Het emotionele Sad Situation heeft een relaxte toetsenintro en een gedreven Payne grijpt zijn kans om zijn zielsroerselen te delen met het publiek. Bij de song past natuurlijk een ingetogen gitaarsolo, die Pitrelli op maat aandraagt. Summer heeft een akoestisch karakter en hoewel niet wereldschokkend, is het een brokje muziek dat je de zon doet aanraken. En weer doet Pitrelli van zich spreken met een helaas te korte uitbarsting. De enige song die net te kort komt is Enough’s Enough en dat komt voor mij door het nietszeggende ‘lalala’ aan het einde ervan. Dat verwacht je bij een demo, maar toch niet bij een op een smaak gebrachte compositie? Hoor ik daar trouwens een paard hinniken? Ja inderdaad, dit edele dier mengt zich in de song Remembrance Day, dat voorzien is van de meest heavy gitaarpartijen die ik ooit gehoord heb bij de Britten. Ten slotte is het aardig om Military Man even te noemen, omdat het nummer uitnodigt om mee te zingen, maar tegelijkertijd iets delicaats als oorlog aanroert (of gaat het toch weer over de liefde?).

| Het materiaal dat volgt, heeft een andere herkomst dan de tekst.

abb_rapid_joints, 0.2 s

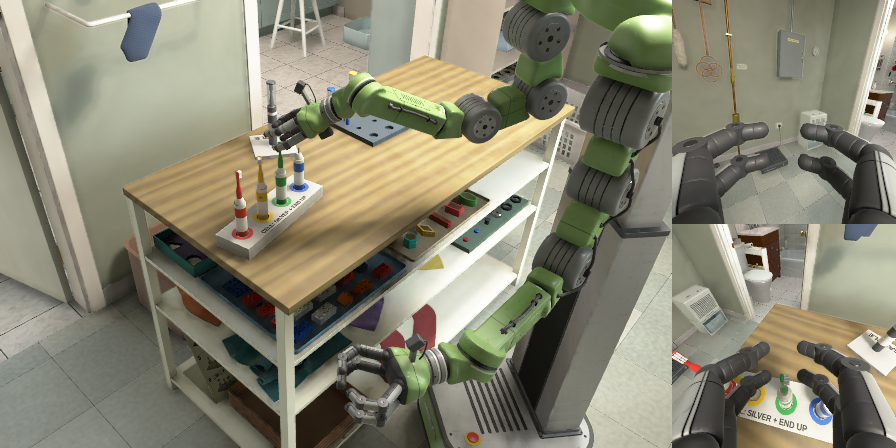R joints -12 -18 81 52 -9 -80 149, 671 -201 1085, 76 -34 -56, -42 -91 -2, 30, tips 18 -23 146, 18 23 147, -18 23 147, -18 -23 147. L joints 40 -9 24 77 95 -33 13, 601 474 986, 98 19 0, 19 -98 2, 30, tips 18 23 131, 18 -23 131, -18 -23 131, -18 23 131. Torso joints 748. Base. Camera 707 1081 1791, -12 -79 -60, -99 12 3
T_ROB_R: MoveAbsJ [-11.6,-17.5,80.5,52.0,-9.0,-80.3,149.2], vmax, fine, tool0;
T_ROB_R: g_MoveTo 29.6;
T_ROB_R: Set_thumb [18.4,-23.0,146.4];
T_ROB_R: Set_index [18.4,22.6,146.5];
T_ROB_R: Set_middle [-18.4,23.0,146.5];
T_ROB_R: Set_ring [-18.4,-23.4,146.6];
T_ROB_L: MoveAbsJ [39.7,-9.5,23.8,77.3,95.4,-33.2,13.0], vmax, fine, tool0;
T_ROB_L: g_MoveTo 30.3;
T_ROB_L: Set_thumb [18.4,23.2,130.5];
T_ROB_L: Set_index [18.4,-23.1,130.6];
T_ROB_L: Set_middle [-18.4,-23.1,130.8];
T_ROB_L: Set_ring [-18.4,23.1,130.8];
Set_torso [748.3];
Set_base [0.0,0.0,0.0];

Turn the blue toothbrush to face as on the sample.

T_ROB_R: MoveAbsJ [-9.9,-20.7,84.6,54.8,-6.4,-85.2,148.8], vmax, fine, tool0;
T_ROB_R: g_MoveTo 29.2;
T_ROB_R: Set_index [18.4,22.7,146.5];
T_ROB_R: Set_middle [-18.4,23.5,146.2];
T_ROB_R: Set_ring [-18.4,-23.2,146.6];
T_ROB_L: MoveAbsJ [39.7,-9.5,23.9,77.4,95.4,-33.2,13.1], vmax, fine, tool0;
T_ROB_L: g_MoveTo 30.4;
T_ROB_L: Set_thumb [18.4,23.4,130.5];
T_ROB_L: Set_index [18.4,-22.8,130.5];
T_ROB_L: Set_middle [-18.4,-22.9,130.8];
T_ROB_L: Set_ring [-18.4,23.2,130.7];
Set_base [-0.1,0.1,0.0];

Wat Downes geleerd heeft bij The Buggles, wordt duidelijk in Reality, onderdeel van het bonusmateriaal (en ook al te vinden op “Archiva 1”). Ken je de band nog van die twee machtig interessante elektronische popplaten “The Age Of Plastic” en “Adventures In Modern Recording” (voordat ze fuseerden met Yes)? Verder staat er een akoestische versie van Military Man op het menu. Vreemd om deze wat hardere song zo uitgekleed te horen. Leuk is de toevoeging van een nieuw toetsenthemaatje na dik drie minuten, maar verder prefereer ik de originele versie boven deze. De Anytime video is overigens ook leuk meegenomen.
Het staat voor mij als een paal boven water dat de eerste twee cd’s met Payne de ‘minste’ zijn, daarna pakt de groep uit met het geweldige “Arena” en de absolute mijlpaal “Aura”. Het wil niet zeggen dat “Aria”de luisteraar niets zou bieden. Integendeel, de groep is destijds opgericht met de ambitie om de gangbare prog uit de jaren zeventig wat meer ballen te geven en die invulling werpt haar vruchten af. Gewoon een ongecompliceerd en kwalitatief goed album om naar te luisteren. Weg van alle arrogantie en moeilijk doenerij die de progressieve wereld rijk is, kan ook wel eens plezierig zijn.